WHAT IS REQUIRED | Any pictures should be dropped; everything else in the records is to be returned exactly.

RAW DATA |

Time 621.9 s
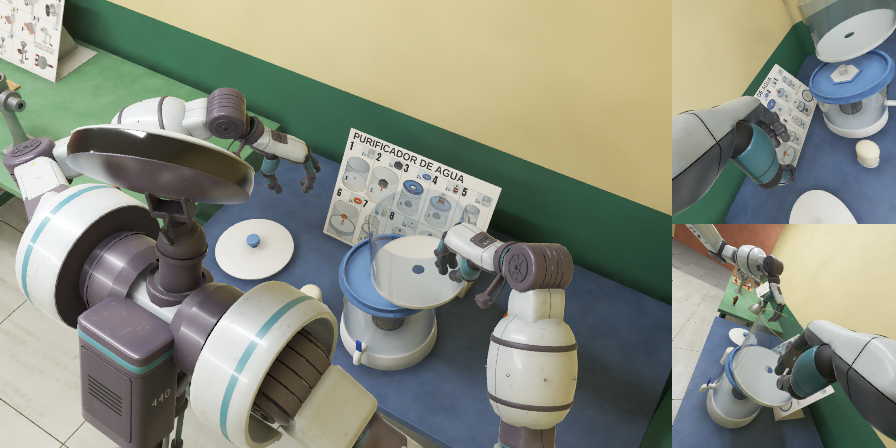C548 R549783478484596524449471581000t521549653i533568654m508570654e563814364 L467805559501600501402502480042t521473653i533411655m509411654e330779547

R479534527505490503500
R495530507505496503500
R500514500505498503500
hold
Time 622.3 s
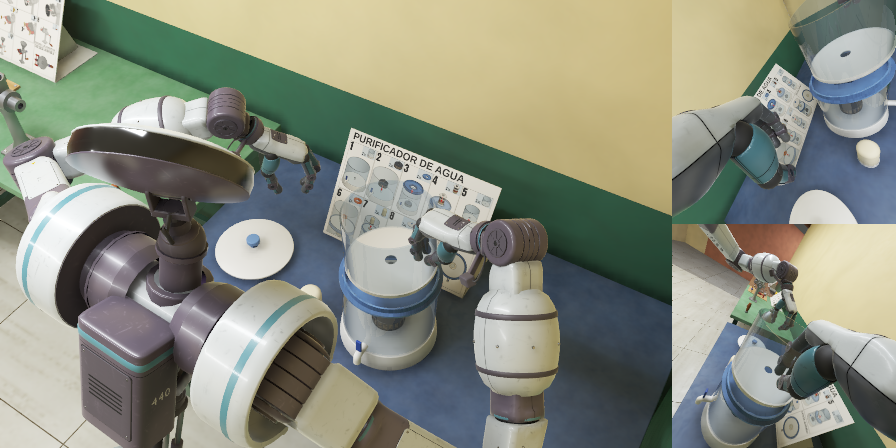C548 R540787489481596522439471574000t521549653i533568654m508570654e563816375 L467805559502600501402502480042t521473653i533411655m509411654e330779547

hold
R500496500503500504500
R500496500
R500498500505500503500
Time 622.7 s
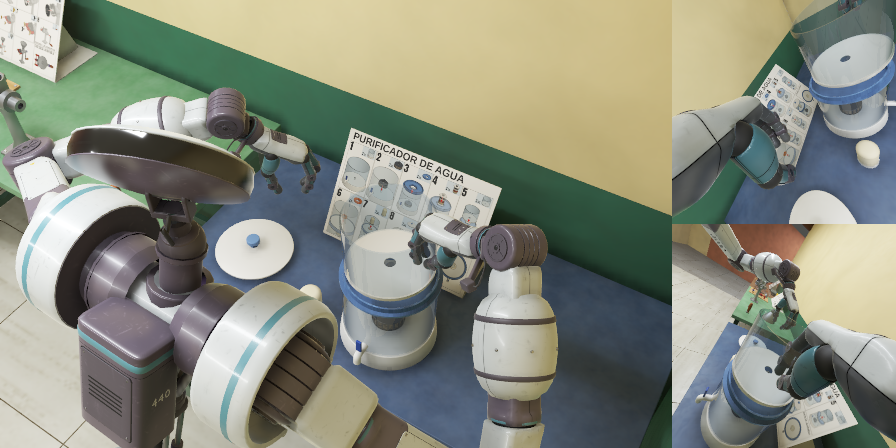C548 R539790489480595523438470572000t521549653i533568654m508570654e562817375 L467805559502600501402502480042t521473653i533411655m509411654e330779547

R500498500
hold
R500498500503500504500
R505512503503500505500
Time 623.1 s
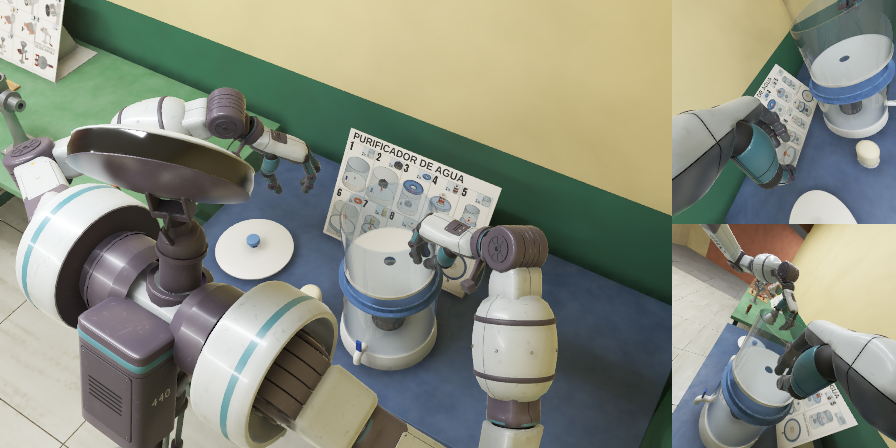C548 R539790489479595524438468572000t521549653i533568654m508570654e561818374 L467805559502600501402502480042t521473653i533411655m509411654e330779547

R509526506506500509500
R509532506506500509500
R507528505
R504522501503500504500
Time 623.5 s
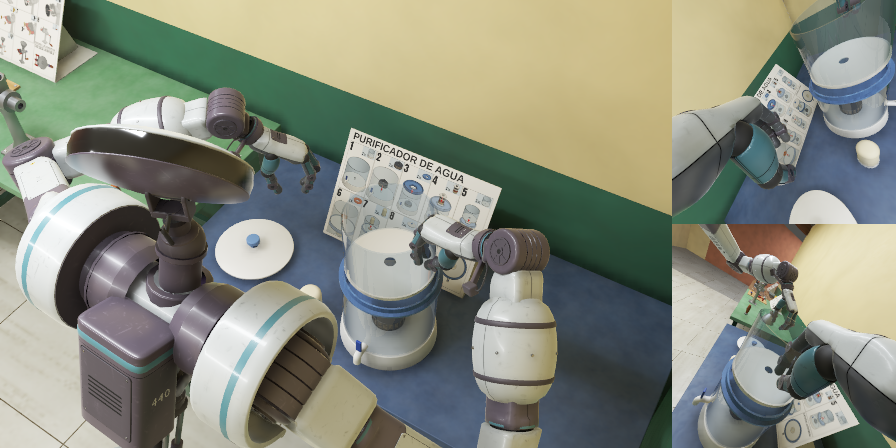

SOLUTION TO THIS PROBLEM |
Time 621.9 s
C548 R549783478484596524449471581000t521549653i533568654m508570654e563814364 L467805559501600501402502480042t521473653i533411655m509411654e330779547

R479534527505490503500
R495530507505496503500
R500514500505498503500
hold
Time 622.3 s
C548 R540787489481596522439471574000t521549653i533568654m508570654e563816375 L467805559502600501402502480042t521473653i533411655m509411654e330779547

hold
R500496500503500504500
R500496500
R500498500505500503500
Time 622.7 s
C548 R539790489480595523438470572000t521549653i533568654m508570654e562817375 L467805559502600501402502480042t521473653i533411655m509411654e330779547

R500498500
hold
R500498500503500504500
R505512503503500505500
Time 623.1 s
C548 R539790489479595524438468572000t521549653i533568654m508570654e561818374 L467805559502600501402502480042t521473653i533411655m509411654e330779547

R509526506506500509500
R509532506506500509500
R507528505
R504522501503500504500
Time 623.5 s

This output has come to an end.